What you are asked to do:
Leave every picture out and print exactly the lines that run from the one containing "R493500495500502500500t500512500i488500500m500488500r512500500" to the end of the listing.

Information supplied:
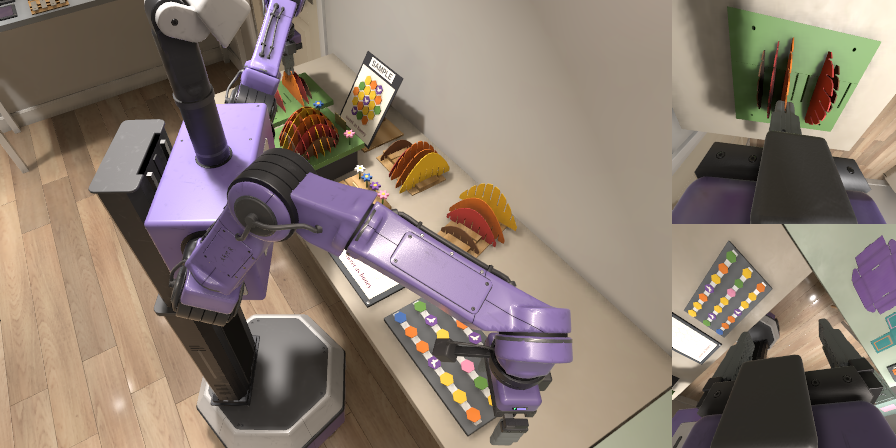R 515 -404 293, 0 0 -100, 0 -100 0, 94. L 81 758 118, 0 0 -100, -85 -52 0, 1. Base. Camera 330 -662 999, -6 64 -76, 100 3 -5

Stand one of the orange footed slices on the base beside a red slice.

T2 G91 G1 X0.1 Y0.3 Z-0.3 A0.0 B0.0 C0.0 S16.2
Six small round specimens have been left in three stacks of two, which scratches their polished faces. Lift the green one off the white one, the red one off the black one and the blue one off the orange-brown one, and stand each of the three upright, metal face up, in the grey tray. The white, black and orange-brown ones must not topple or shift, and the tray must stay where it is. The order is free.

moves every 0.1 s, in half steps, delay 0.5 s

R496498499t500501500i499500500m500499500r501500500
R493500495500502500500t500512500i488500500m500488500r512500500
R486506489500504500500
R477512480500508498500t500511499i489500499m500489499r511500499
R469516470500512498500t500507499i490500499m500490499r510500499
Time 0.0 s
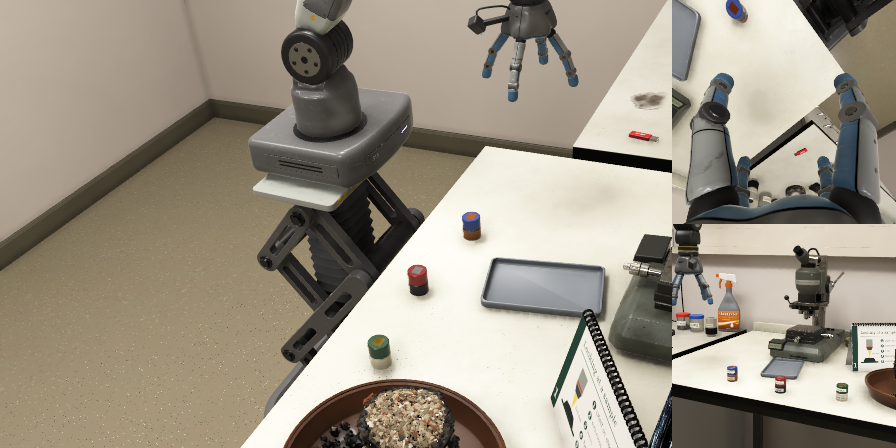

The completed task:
R493500495500502500500t500512500i488500500m500488500r512500500
R486506489500504500500
R477512480500508498500t500511499i489500499m500489499r511500499
R469516470500512498500t500507499i490500499m500490499r510500499
Time 0.0 s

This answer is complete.